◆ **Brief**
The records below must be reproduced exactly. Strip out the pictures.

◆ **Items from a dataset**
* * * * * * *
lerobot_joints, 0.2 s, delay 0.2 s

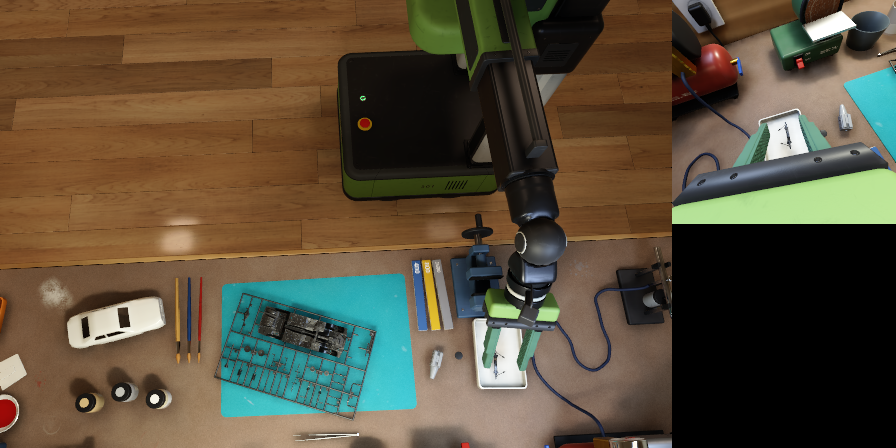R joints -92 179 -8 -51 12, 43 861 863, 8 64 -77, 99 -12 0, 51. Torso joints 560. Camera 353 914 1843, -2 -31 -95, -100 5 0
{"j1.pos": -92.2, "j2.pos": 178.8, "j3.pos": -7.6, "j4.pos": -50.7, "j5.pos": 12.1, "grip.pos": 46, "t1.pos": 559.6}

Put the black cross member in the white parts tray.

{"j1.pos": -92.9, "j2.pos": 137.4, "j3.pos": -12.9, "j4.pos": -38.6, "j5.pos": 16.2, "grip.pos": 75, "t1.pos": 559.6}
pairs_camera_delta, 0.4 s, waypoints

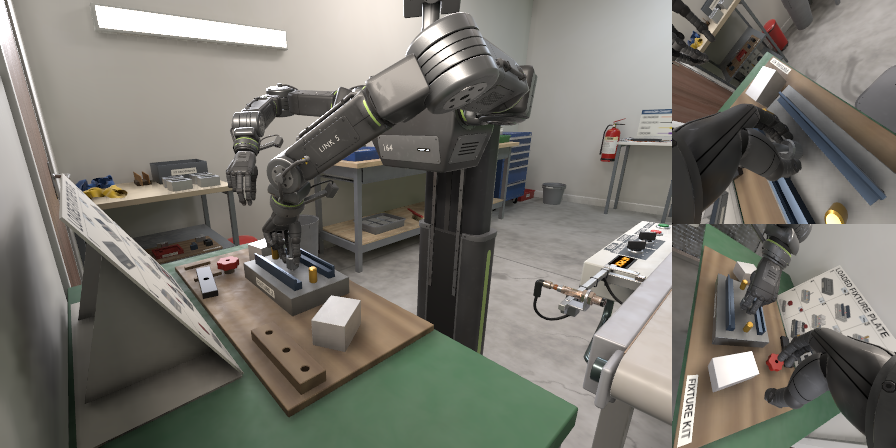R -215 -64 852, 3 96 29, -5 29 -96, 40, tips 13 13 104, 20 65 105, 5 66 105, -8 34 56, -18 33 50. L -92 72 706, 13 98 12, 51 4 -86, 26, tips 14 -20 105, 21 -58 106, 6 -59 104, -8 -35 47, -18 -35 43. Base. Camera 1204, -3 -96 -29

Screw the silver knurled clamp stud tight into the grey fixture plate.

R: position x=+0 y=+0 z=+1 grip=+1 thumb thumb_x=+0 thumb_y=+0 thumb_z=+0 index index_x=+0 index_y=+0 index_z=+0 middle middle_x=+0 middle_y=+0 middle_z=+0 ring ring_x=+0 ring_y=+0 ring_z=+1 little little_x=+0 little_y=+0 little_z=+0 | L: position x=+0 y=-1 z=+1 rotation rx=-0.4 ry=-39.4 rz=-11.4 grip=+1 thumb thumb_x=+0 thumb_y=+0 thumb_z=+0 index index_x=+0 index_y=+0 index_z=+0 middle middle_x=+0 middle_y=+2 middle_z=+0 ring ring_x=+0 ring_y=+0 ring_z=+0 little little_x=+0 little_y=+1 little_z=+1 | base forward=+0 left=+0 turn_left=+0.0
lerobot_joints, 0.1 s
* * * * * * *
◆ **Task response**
lerobot_joints, 0.2 s, delay 0.2 s

R joints -92 179 -8 -51 12, 43 861 863, 8 64 -77, 99 -12 0, 51. Torso joints 560. Camera 353 914 1843, -2 -31 -95, -100 5 0
{"j1.pos": -92.2, "j2.pos": 178.8, "j3.pos": -7.6, "j4.pos": -50.7, "j5.pos": 12.1, "grip.pos": 46, "t1.pos": 559.6}

Put the black cross member in the white parts tray.

{"j1.pos": -92.9, "j2.pos": 137.4, "j3.pos": -12.9, "j4.pos": -38.6, "j5.pos": 16.2, "grip.pos": 75, "t1.pos": 559.6}
pairs_camera_delta, 0.4 s, waypoints

R -215 -64 852, 3 96 29, -5 29 -96, 40, tips 13 13 104, 20 65 105, 5 66 105, -8 34 56, -18 33 50. L -92 72 706, 13 98 12, 51 4 -86, 26, tips 14 -20 105, 21 -58 106, 6 -59 104, -8 -35 47, -18 -35 43. Base. Camera 1204, -3 -96 -29

Screw the silver knurled clamp stud tight into the grey fixture plate.

R: position x=+0 y=+0 z=+1 grip=+1 thumb thumb_x=+0 thumb_y=+0 thumb_z=+0 index index_x=+0 index_y=+0 index_z=+0 middle middle_x=+0 middle_y=+0 middle_z=+0 ring ring_x=+0 ring_y=+0 ring_z=+1 little little_x=+0 little_y=+0 little_z=+0 | L: position x=+0 y=-1 z=+1 rotation rx=-0.4 ry=-39.4 rz=-11.4 grip=+1 thumb thumb_x=+0 thumb_y=+0 thumb_z=+0 index index_x=+0 index_y=+0 index_z=+0 middle middle_x=+0 middle_y=+2 middle_z=+0 ring ring_x=+0 ring_y=+0 ring_z=+0 little little_x=+0 little_y=+1 little_z=+1 | base forward=+0 left=+0 turn_left=+0.0
lerobot_joints, 0.1 s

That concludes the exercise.